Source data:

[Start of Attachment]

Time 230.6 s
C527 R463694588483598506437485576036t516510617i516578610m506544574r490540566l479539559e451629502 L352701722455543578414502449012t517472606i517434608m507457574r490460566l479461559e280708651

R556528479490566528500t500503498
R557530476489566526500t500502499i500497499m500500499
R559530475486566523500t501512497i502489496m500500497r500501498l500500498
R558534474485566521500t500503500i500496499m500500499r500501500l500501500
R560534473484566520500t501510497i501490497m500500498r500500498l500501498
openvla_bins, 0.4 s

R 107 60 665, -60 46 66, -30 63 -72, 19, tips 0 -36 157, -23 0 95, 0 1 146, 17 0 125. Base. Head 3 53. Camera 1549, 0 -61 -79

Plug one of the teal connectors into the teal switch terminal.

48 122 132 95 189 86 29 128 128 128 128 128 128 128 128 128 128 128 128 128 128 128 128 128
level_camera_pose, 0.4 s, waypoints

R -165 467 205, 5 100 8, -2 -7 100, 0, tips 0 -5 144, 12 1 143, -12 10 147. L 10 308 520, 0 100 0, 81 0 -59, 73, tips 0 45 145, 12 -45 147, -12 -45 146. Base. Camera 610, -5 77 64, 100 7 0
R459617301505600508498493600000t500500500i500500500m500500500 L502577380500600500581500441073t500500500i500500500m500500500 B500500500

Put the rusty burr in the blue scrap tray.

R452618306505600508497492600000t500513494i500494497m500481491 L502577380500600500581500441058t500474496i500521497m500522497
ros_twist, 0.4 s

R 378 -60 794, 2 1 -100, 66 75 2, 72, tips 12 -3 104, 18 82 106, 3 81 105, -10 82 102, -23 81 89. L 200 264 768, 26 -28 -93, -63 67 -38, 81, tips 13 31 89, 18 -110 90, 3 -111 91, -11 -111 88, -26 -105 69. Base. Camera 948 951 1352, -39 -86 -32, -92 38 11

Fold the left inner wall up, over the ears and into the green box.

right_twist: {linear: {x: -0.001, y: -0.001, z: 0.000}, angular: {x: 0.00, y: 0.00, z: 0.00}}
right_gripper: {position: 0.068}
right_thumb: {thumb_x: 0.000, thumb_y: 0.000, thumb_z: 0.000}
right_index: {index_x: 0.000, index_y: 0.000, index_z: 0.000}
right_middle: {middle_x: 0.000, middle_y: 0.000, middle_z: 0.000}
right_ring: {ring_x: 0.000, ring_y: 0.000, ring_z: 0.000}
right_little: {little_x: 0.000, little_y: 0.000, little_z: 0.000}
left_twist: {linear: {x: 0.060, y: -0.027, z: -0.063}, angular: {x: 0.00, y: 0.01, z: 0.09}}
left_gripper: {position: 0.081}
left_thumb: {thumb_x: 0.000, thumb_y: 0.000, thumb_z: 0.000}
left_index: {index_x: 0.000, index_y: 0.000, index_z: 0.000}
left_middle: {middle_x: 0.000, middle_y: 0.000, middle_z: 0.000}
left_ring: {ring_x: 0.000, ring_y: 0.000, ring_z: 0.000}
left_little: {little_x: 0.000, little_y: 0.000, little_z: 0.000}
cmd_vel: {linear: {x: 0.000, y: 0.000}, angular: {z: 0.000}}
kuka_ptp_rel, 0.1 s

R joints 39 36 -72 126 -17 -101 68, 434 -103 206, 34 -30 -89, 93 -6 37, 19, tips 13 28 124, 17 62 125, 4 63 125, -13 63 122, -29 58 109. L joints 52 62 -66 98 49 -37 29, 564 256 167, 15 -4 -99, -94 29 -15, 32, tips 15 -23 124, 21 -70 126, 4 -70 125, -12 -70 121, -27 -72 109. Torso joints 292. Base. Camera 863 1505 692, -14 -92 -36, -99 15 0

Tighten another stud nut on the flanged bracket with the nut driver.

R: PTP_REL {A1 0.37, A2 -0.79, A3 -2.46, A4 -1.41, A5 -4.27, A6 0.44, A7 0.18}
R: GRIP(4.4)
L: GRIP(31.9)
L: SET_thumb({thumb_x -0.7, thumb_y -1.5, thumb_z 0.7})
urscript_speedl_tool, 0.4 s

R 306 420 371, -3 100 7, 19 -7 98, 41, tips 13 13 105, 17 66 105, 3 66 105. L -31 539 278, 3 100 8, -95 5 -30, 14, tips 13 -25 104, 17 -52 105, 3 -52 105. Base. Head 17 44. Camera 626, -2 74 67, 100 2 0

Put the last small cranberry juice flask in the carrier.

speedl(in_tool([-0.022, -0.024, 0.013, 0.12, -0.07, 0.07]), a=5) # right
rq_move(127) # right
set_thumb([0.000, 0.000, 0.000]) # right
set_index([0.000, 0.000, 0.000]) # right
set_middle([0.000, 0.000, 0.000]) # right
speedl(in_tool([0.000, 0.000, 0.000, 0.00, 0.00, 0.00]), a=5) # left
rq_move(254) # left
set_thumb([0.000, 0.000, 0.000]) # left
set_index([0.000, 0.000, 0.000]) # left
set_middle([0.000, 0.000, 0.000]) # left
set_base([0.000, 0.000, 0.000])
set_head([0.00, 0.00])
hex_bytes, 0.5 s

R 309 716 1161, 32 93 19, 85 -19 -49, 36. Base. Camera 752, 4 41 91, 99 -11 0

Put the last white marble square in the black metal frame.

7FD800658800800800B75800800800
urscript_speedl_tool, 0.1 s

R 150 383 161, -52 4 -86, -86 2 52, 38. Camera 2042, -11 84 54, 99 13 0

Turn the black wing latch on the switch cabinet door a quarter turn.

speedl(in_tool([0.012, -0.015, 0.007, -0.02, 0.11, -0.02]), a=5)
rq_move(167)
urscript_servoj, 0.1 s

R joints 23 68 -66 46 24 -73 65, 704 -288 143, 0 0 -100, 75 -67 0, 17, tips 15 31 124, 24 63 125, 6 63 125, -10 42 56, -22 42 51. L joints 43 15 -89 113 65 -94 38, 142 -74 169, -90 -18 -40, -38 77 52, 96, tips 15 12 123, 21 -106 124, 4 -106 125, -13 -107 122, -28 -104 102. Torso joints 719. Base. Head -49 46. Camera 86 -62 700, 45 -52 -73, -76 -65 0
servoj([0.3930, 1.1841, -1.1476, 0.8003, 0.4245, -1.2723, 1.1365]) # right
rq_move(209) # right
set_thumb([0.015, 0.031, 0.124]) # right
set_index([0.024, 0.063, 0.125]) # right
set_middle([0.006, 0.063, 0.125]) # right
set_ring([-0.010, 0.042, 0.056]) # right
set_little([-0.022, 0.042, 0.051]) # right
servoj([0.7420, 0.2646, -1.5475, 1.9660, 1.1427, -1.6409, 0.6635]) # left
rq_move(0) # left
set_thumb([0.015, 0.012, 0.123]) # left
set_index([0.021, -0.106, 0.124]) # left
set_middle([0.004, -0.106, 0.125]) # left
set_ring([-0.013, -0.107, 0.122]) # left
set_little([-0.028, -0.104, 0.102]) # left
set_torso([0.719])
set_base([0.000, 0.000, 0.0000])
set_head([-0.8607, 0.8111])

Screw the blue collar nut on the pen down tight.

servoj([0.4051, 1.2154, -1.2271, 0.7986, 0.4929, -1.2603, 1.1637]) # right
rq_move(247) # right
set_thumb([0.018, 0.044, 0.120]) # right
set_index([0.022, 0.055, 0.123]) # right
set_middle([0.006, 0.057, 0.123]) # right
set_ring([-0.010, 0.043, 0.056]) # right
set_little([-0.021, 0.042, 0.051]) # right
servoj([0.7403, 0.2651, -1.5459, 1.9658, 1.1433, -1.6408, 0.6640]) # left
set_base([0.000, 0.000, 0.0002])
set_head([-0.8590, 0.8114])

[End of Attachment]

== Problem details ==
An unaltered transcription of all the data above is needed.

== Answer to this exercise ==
Time 230.6 s
C527 R463694588483598506437485576036t516510617i516578610m506544574r490540566l479539559e451629502 L352701722455543578414502449012t517472606i517434608m507457574r490460566l479461559e280708651

R556528479490566528500t500503498
R557530476489566526500t500502499i500497499m500500499
R559530475486566523500t501512497i502489496m500500497r500501498l500500498
R558534474485566521500t500503500i500496499m500500499r500501500l500501500
R560534473484566520500t501510497i501490497m500500498r500500498l500501498
openvla_bins, 0.4 s

R 107 60 665, -60 46 66, -30 63 -72, 19, tips 0 -36 157, -23 0 95, 0 1 146, 17 0 125. Base. Head 3 53. Camera 1549, 0 -61 -79

Plug one of the teal connectors into the teal switch terminal.

48 122 132 95 189 86 29 128 128 128 128 128 128 128 128 128 128 128 128 128 128 128 128 128
level_camera_pose, 0.4 s, waypoints

R -165 467 205, 5 100 8, -2 -7 100, 0, tips 0 -5 144, 12 1 143, -12 10 147. L 10 308 520, 0 100 0, 81 0 -59, 73, tips 0 45 145, 12 -45 147, -12 -45 146. Base. Camera 610, -5 77 64, 100 7 0
R459617301505600508498493600000t500500500i500500500m500500500 L502577380500600500581500441073t500500500i500500500m500500500 B500500500

Put the rusty burr in the blue scrap tray.

R452618306505600508497492600000t500513494i500494497m500481491 L502577380500600500581500441058t500474496i500521497m500522497
ros_twist, 0.4 s

R 378 -60 794, 2 1 -100, 66 75 2, 72, tips 12 -3 104, 18 82 106, 3 81 105, -10 82 102, -23 81 89. L 200 264 768, 26 -28 -93, -63 67 -38, 81, tips 13 31 89, 18 -110 90, 3 -111 91, -11 -111 88, -26 -105 69. Base. Camera 948 951 1352, -39 -86 -32, -92 38 11

Fold the left inner wall up, over the ears and into the green box.

right_twist: {linear: {x: -0.001, y: -0.001, z: 0.000}, angular: {x: 0.00, y: 0.00, z: 0.00}}
right_gripper: {position: 0.068}
right_thumb: {thumb_x: 0.000, thumb_y: 0.000, thumb_z: 0.000}
right_index: {index_x: 0.000, index_y: 0.000, index_z: 0.000}
right_middle: {middle_x: 0.000, middle_y: 0.000, middle_z: 0.000}
right_ring: {ring_x: 0.000, ring_y: 0.000, ring_z: 0.000}
right_little: {little_x: 0.000, little_y: 0.000, little_z: 0.000}
left_twist: {linear: {x: 0.060, y: -0.027, z: -0.063}, angular: {x: 0.00, y: 0.01, z: 0.09}}
left_gripper: {position: 0.081}
left_thumb: {thumb_x: 0.000, thumb_y: 0.000, thumb_z: 0.000}
left_index: {index_x: 0.000, index_y: 0.000, index_z: 0.000}
left_middle: {middle_x: 0.000, middle_y: 0.000, middle_z: 0.000}
left_ring: {ring_x: 0.000, ring_y: 0.000, ring_z: 0.000}
left_little: {little_x: 0.000, little_y: 0.000, little_z: 0.000}
cmd_vel: {linear: {x: 0.000, y: 0.000}, angular: {z: 0.000}}
kuka_ptp_rel, 0.1 s

R joints 39 36 -72 126 -17 -101 68, 434 -103 206, 34 -30 -89, 93 -6 37, 19, tips 13 28 124, 17 62 125, 4 63 125, -13 63 122, -29 58 109. L joints 52 62 -66 98 49 -37 29, 564 256 167, 15 -4 -99, -94 29 -15, 32, tips 15 -23 124, 21 -70 126, 4 -70 125, -12 -70 121, -27 -72 109. Torso joints 292. Base. Camera 863 1505 692, -14 -92 -36, -99 15 0

Tighten another stud nut on the flanged bracket with the nut driver.

R: PTP_REL {A1 0.37, A2 -0.79, A3 -2.46, A4 -1.41, A5 -4.27, A6 0.44, A7 0.18}
R: GRIP(4.4)
L: GRIP(31.9)
L: SET_thumb({thumb_x -0.7, thumb_y -1.5, thumb_z 0.7})
urscript_speedl_tool, 0.4 s

R 306 420 371, -3 100 7, 19 -7 98, 41, tips 13 13 105, 17 66 105, 3 66 105. L -31 539 278, 3 100 8, -95 5 -30, 14, tips 13 -25 104, 17 -52 105, 3 -52 105. Base. Head 17 44. Camera 626, -2 74 67, 100 2 0

Put the last small cranberry juice flask in the carrier.

speedl(in_tool([-0.022, -0.024, 0.013, 0.12, -0.07, 0.07]), a=5) # right
rq_move(127) # right
set_thumb([0.000, 0.000, 0.000]) # right
set_index([0.000, 0.000, 0.000]) # right
set_middle([0.000, 0.000, 0.000]) # right
speedl(in_tool([0.000, 0.000, 0.000, 0.00, 0.00, 0.00]), a=5) # left
rq_move(254) # left
set_thumb([0.000, 0.000, 0.000]) # left
set_index([0.000, 0.000, 0.000]) # left
set_middle([0.000, 0.000, 0.000]) # left
set_base([0.000, 0.000, 0.000])
set_head([0.00, 0.00])
hex_bytes, 0.5 s

R 309 716 1161, 32 93 19, 85 -19 -49, 36. Base. Camera 752, 4 41 91, 99 -11 0

Put the last white marble square in the black metal frame.

7FD800658800800800B75800800800
urscript_speedl_tool, 0.1 s

R 150 383 161, -52 4 -86, -86 2 52, 38. Camera 2042, -11 84 54, 99 13 0

Turn the black wing latch on the switch cabinet door a quarter turn.

speedl(in_tool([0.012, -0.015, 0.007, -0.02, 0.11, -0.02]), a=5)
rq_move(167)
urscript_servoj, 0.1 s

R joints 23 68 -66 46 24 -73 65, 704 -288 143, 0 0 -100, 75 -67 0, 17, tips 15 31 124, 24 63 125, 6 63 125, -10 42 56, -22 42 51. L joints 43 15 -89 113 65 -94 38, 142 -74 169, -90 -18 -40, -38 77 52, 96, tips 15 12 123, 21 -106 124, 4 -106 125, -13 -107 122, -28 -104 102. Torso joints 719. Base. Head -49 46. Camera 86 -62 700, 45 -52 -73, -76 -65 0
servoj([0.3930, 1.1841, -1.1476, 0.8003, 0.4245, -1.2723, 1.1365]) # right
rq_move(209) # right
set_thumb([0.015, 0.031, 0.124]) # right
set_index([0.024, 0.063, 0.125]) # right
set_middle([0.006, 0.063, 0.125]) # right
set_ring([-0.010, 0.042, 0.056]) # right
set_little([-0.022, 0.042, 0.051]) # right
servoj([0.7420, 0.2646, -1.5475, 1.9660, 1.1427, -1.6409, 0.6635]) # left
rq_move(0) # left
set_thumb([0.015, 0.012, 0.123]) # left
set_index([0.021, -0.106, 0.124]) # left
set_middle([0.004, -0.106, 0.125]) # left
set_ring([-0.013, -0.107, 0.122]) # left
set_little([-0.028, -0.104, 0.102]) # left
set_torso([0.719])
set_base([0.000, 0.000, 0.0000])
set_head([-0.8607, 0.8111])

Screw the blue collar nut on the pen down tight.

servoj([0.4051, 1.2154, -1.2271, 0.7986, 0.4929, -1.2603, 1.1637]) # right
rq_move(247) # right
set_thumb([0.018, 0.044, 0.120]) # right
set_index([0.022, 0.055, 0.123]) # right
set_middle([0.006, 0.057, 0.123]) # right
set_ring([-0.010, 0.043, 0.056]) # right
set_little([-0.021, 0.042, 0.051]) # right
servoj([0.7403, 0.2651, -1.5459, 1.9658, 1.1433, -1.6408, 0.6640]) # left
set_base([0.000, 0.000, 0.0002])
set_head([-0.8590, 0.8114])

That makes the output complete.